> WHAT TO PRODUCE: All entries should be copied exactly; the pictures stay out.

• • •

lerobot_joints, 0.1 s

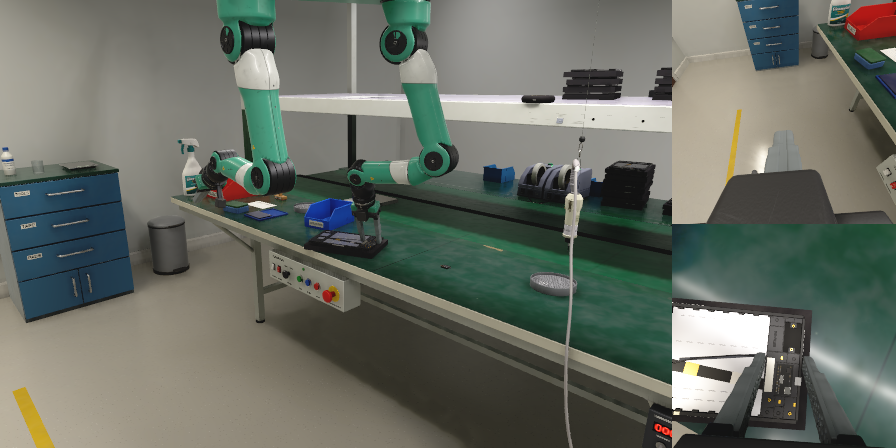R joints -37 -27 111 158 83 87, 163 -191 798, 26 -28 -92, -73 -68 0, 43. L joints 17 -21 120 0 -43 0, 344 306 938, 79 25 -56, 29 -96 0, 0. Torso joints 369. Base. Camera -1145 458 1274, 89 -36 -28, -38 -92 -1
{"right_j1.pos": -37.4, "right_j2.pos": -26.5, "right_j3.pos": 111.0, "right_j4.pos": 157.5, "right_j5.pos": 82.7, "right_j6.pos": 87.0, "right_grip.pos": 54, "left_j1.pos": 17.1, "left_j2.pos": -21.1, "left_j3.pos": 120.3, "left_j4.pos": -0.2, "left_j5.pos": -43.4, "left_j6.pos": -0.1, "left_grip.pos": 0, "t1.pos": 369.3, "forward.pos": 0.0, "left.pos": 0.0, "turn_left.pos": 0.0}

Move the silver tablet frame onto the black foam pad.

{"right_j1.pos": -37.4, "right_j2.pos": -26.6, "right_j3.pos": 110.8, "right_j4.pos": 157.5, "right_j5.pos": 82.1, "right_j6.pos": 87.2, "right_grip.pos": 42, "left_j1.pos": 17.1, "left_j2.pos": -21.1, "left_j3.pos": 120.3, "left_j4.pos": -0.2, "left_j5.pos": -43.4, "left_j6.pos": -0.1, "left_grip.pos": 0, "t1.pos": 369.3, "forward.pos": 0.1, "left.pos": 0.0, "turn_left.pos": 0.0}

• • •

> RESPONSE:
lerobot_joints, 0.1 s

R joints -37 -27 111 158 83 87, 163 -191 798, 26 -28 -92, -73 -68 0, 43. L joints 17 -21 120 0 -43 0, 344 306 938, 79 25 -56, 29 -96 0, 0. Torso joints 369. Base. Camera -1145 458 1274, 89 -36 -28, -38 -92 -1
{"right_j1.pos": -37.4, "right_j2.pos": -26.5, "right_j3.pos": 111.0, "right_j4.pos": 157.5, "right_j5.pos": 82.7, "right_j6.pos": 87.0, "right_grip.pos": 54, "left_j1.pos": 17.1, "left_j2.pos": -21.1, "left_j3.pos": 120.3, "left_j4.pos": -0.2, "left_j5.pos": -43.4, "left_j6.pos": -0.1, "left_grip.pos": 0, "t1.pos": 369.3, "forward.pos": 0.0, "left.pos": 0.0, "turn_left.pos": 0.0}

Move the silver tablet frame onto the black foam pad.

{"right_j1.pos": -37.4, "right_j2.pos": -26.6, "right_j3.pos": 110.8, "right_j4.pos": 157.5, "right_j5.pos": 82.1, "right_j6.pos": 87.2, "right_grip.pos": 42, "left_j1.pos": 17.1, "left_j2.pos": -21.1, "left_j3.pos": 120.3, "left_j4.pos": -0.2, "left_j5.pos": -43.4, "left_j6.pos": -0.1, "left_grip.pos": 0, "t1.pos": 369.3, "forward.pos": 0.1, "left.pos": 0.0, "turn_left.pos": 0.0}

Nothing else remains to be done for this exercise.